Approximate COUNT(*) using sqlite_stat4

(1) By antimatter15 on 2021-01-31 00:00:43 [link] [source]

People are starting to use SQLite as an open data publication format with projects such as Datasette.

A lot of summary exploration of data involves running COUNT on various fields. However, SQLite always does a full table scan to resolve a COUNT— which can end up being very expensive and slow to run.

SQLite already has the ability to run ANALYZE and store statistics about the various tables and indices in sqlite_stat4 and sqlite_stat1. In the data publishing situation, it's reasonable to expect that ANALYZE has been run and all the gathered statistics are up-to-date.

My question is whether nor not there are any plans (or any strong objections to) to addding a PRAGMA approximate_count that would make COUNT return estimates from the sqlite_stat tables instead of running a full table scan.

Additionally, I'd appreciate pointers for how to get started if one were trying to implement this feature themselves.

(2.1) By curmudgeon on 2021-01-31 16:40:10 edited from 2.0 in reply to 1 [link] [source]

I'm sure there's some way of getting an approximate row count but I cannot remember what it is despite having spent the best part of an hour searching for a post I made on the very subject on the old nabble forum. I'm guessing it's something to do with the DBSTAT virtual table.
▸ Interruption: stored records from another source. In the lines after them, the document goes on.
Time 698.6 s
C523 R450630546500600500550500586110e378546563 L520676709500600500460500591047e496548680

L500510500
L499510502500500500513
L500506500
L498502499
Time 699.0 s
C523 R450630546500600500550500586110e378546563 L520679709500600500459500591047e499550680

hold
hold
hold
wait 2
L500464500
Something to do with counting leafs and using a sample to approximate the average number of rows on a leaf.

Hopefully someone with a better memory will step in because I'd like to make use of it myself.

Edit: Not sure if this is related

https://sqlite.org/srcx/timeline?r=est_count_pragma&c=2016-12-16+15%3A57%3A40

(3) By anonymous on 2021-01-31 18:48:33 in reply to 2.1 [link] [source]
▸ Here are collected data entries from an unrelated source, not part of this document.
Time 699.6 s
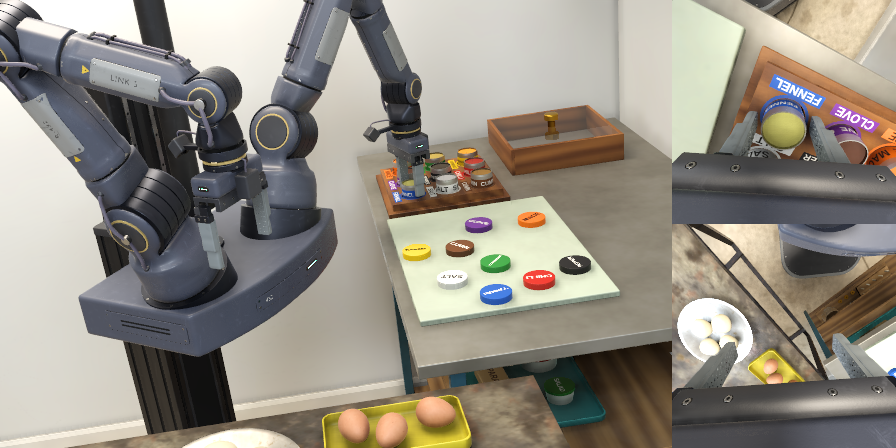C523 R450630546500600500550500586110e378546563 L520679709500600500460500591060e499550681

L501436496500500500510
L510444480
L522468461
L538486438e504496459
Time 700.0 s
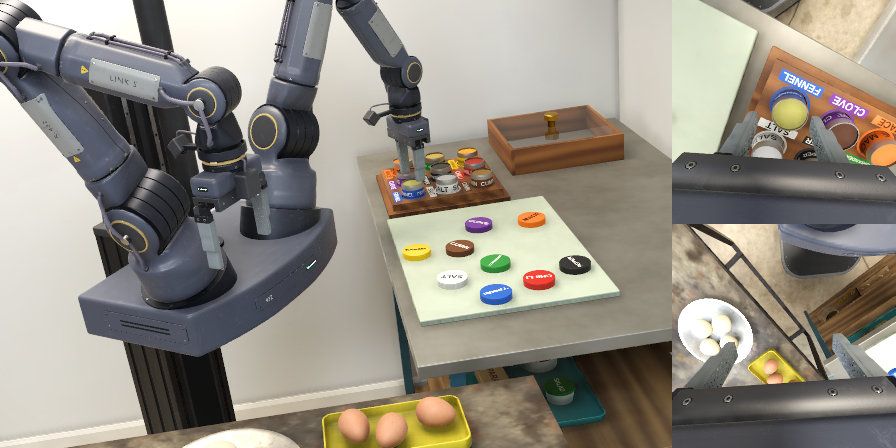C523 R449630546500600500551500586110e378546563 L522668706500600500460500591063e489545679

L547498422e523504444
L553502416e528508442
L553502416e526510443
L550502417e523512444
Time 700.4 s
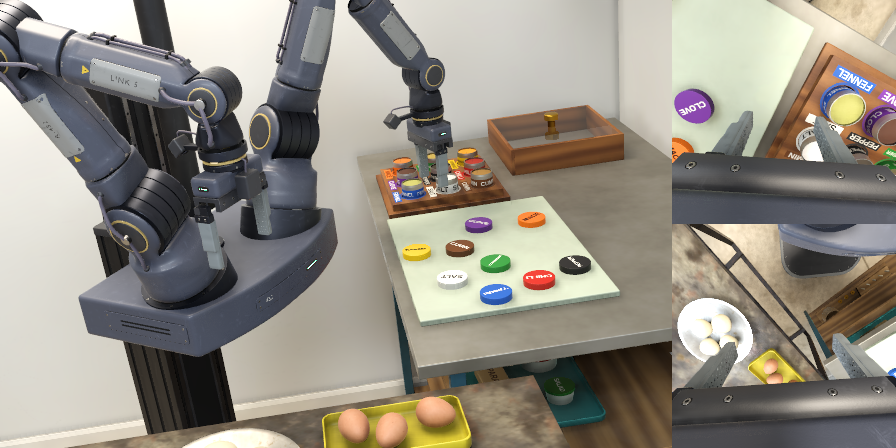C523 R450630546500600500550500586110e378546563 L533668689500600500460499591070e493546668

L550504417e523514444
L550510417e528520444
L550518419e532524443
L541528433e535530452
Do you mean this one from Keith Medcalf?

http://sqlite.1065341.n5.nabble.com/Row-length-in-SQLITE-tp110579p110627.html

(4) By antimatter15 on 2021-01-31 20:26:25 in reply to 2.1 [link] [source]
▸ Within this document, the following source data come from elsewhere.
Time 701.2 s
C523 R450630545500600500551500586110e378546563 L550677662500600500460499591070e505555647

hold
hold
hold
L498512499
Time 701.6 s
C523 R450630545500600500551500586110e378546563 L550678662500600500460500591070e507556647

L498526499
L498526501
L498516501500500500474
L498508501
If you're just interested in the equivalent of SELECT COUNT(*) FROM table1 after ANALYZE was run, this should do the trick select cast(substr(stat, 0, instr(stat, ' ')) as integer) as "COUNT(*)" from sqlite_stat1 where tbl = 'table1' limit 1

Looking a bit more into how sqlite_stat4 and sqlite_stat1 work, I'm beginning to think that they can't be used to approximate the count of any more sophisticated queries.

I think it would still be helpful to have some PRAGMA that would automatically interpret such COUNT(*) expressions as the corresponding sqlite_stat1 lookup.

(5) By curmudgeon on 2021-02-01 10:05:43 in reply to 3 [link] [source]

No, it wasn't that one. Having went through all my posts on that forum I'm starting to think I'm havering. I remain convinced however that I either saw a post from drh or an explanation in the documentation about getting an approximate count.

I think it was something to do with counting the lower level nodes and estimating the number of nodes leading from each of them via a sample. To be honest I've little knowledge of b-trees so I don't even know if that makes sense.

(6) By Richard Hipp (drh) on 2021-02-01 13:09:47 in reply to 2.1 [link] [source]

The "PRAGMA est_count" command was an experimental design to help speed up ANALYZE for large (tera-byte sized) databases. The idea was subsequently folded into trunk. See the "PRAGMA analyze_limit" command. The table size estimation logic is in the source tree, but it is not accessible to application code at this time.

(7) By curmudgeon on 2021-02-01 15:16:47 in reply to 6 [source]

Thanks Richard although I'm sure what I read was more suited to dummies like myself.

(8) By TripeHound on 2021-02-01 21:02:39 in reply to 5 [link] [source]

There's this thread which ends with a post from Richard stating that (at the time of writing, 2017) ANALYZE does an exact count, but he has some code on a branch that does an approximate count, which might make it to trunk (no idea whether it did).

There's also an older thread (2014) that talks about counting rows in large tables, and includes this post from Richard that discusses a potential (but file-format-breaking) technique to do count(*) in logarithmic time by being able to store/compute a "rank" for entries in the b-tree table.

(9.1) By curmudgeon on 2021-02-02 12:12:00 edited from 9.0 in reply to 8 [link] [source]

Thanks TripleHound, interesting reading, but it wasn't any of those threads. From what I can determine "est_count" appears in several test files in the trunk but doesn't feature in the amalgamation.

tom@sp4:~/sqlite$ grep -Rl 'est_count' .
./ext/fts5/test/fts5aa.test
./src/test_func.c
./test/fuzz_malloc.test
./test/memleak.test
./test/walcrash3.test
./test/tester.tcl
./test/soak.test
./test/backcompat.test

EDIT: Ignore the above list. I didn't include the grep -w option so it was showing up files containing "test_counter". It returned nothing with -w set.